Malawi officials might disagree with Madonna's assessment of the country's laws -- there is a process in place that had been waived on Madonna's account. Madonna and her husband were granted an "interim adoption" by the Malawian government, which means David will live in their care for 18 months while a social worker visits them periodically on the child's behalf. After the assessment period the Ritchies may then legally adopt David.

Madonna said she's encouraged that her children, Lourdes and Rocco, have already accepted David into their family without asking questions about the difference in his skin color. "That is an amazing lesson that children do teach us," she said. But Madonna is equally disappointed that the rest of the world has responded with skepticism and criticism.

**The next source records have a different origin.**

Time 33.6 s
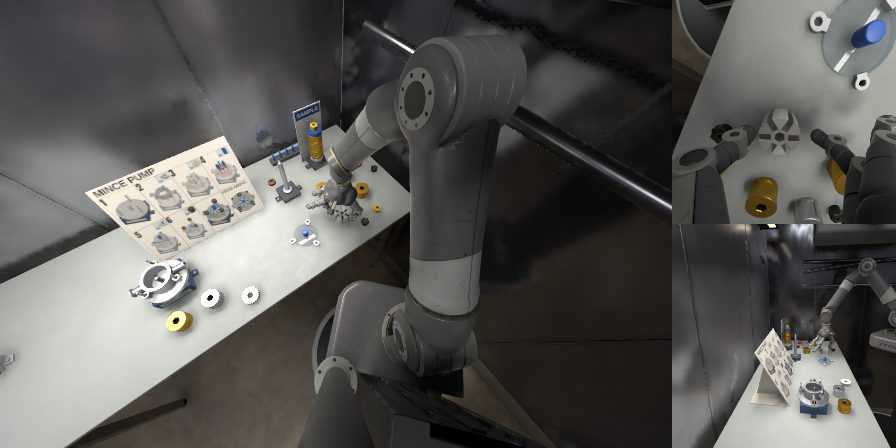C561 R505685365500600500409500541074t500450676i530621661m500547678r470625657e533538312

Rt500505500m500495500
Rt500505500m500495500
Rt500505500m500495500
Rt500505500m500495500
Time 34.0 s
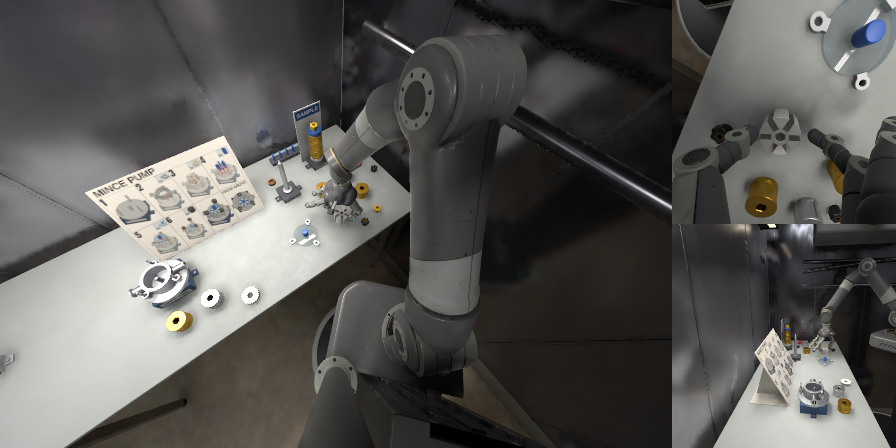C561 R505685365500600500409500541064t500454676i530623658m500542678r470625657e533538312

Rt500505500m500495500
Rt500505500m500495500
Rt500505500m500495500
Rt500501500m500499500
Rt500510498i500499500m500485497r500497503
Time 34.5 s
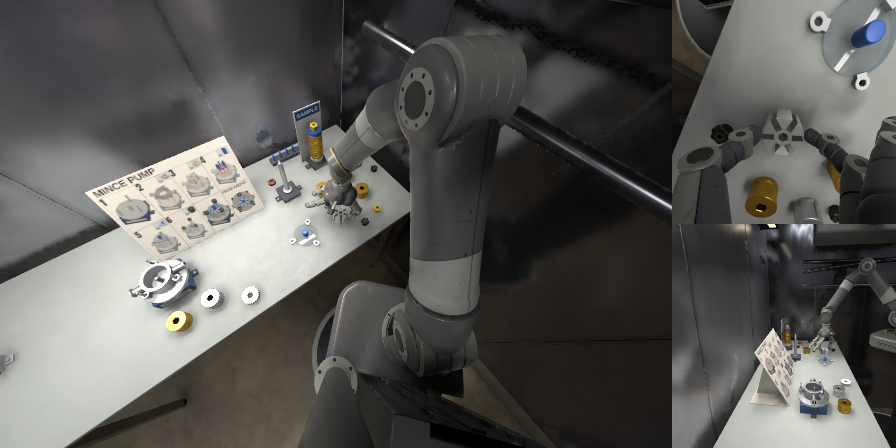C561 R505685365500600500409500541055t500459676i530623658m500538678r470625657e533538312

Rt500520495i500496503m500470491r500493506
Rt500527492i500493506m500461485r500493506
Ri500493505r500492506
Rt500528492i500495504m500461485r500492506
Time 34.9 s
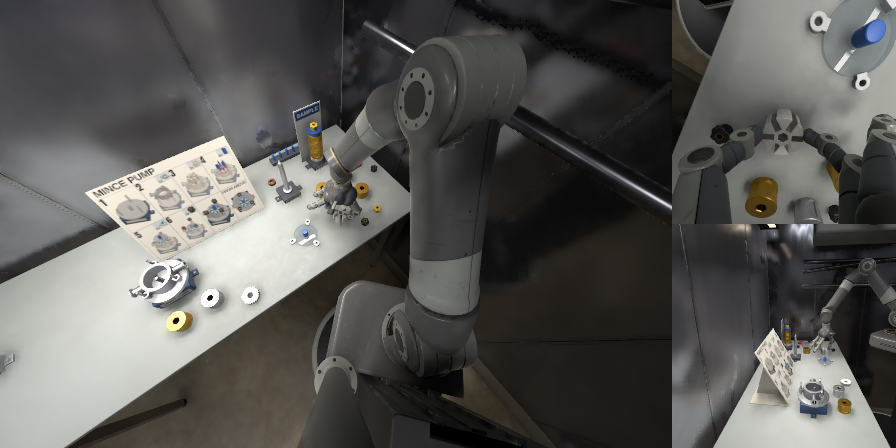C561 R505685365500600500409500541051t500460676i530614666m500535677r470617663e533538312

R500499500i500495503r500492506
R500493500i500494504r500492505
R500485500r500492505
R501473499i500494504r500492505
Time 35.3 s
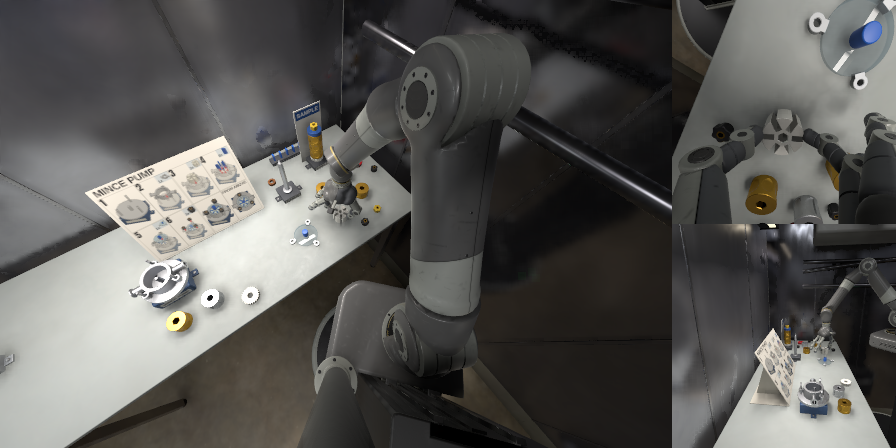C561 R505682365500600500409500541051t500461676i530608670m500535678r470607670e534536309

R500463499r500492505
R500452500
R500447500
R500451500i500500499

"I'm disappointed because it discourages other people from doing the same thing," Madonna said, "for anybody who had the idea that they too would like to open their house and give a life to a child living in an orphanage who might possibly not live past the age of 5. ... I feel like the media is doing a great disservice to all the orphans of Africa, period, not just Malawi, by turning it into such a negative thing."

"I beg all of those people to go to Africa and see what I saw and walk through those villages," she said. "To see 8-year-olds in charge of households. To see mothers dying with Kaposi's sarcoma lesions all over their bodies. To see open [sewers] everywhere. It is a state of emergency. As far as I'm concerned the adoption laws have to be changed to suit that state of emergency. I think if everybody went there, they'd want to bring one of those children home with them and give them a better life."